Nakashima S, Matsuyama Y, Nitta A, Sakai Y, Ishiguro N
Department of Orthopaedic Surgery, Nagoya University School of Medicine, 65 Tsuruma-cho, Showa-ku, Nagoya 466-8550, Japan.
Transplant Proc. 2005 Jun;37(5):2290-2. doi: 10.1016/j.transproceed.2005.03.047.

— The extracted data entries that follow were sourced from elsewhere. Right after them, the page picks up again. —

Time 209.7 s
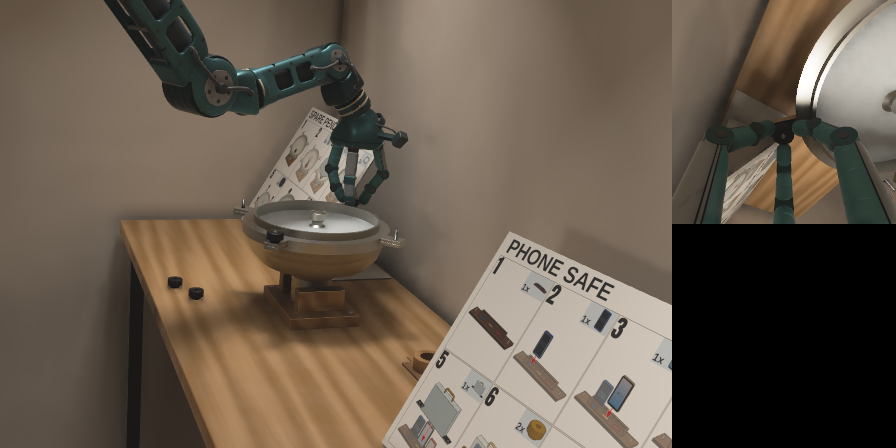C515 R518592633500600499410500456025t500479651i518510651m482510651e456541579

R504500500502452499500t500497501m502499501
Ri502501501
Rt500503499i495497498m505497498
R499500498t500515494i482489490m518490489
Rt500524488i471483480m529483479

Human marrow stromal cells (hMSCs) are an attractive source for autologous cell and gene therapies. In this study, we developed a highly efficient transfection method for hMSCs. Although they tend to show efficient gene delivery, nonviral vectors offer several advantages over viral vectors for gene therapies. They are inexpensive to produce and suitable to adopt particularly with respect to little or no specific immune responses; they are simple to use; they entail easier large-scale production; and they have a high degree quality control. hMSCs and rat marrow stromal cells were transfected with the plasmid pEGFP-N1 that encoded a green fluorescent protein component by using two nonviral methods: nucleofection and electroporation. Nucleofection provided a much better rate of transfer than electroporation particularly in hMSCs.
人骨髓基质细胞(hMSCs)是自体细胞和基因治疗的一个有吸引力的来源。在本研究中,我们开发了一种用于hMSCs的高效转染方法。尽管非病毒载体往往显示出高效的基因递送,但与病毒载体相比,非病毒载体在基因治疗方面具有几个优势。它们生产成本低廉,尤其适合于几乎没有或没有特异性免疫反应的情况;使用简单;易于大规模生产;并且具有高度的质量控制。通过使用两种非病毒方法:核转染和电穿孔,用编码绿色荧光蛋白成分的质粒pEGFP-N1转染hMSCs和大鼠骨髓基质细胞。核转染比电穿孔提供了更好的转染率,尤其是在hMSCs中。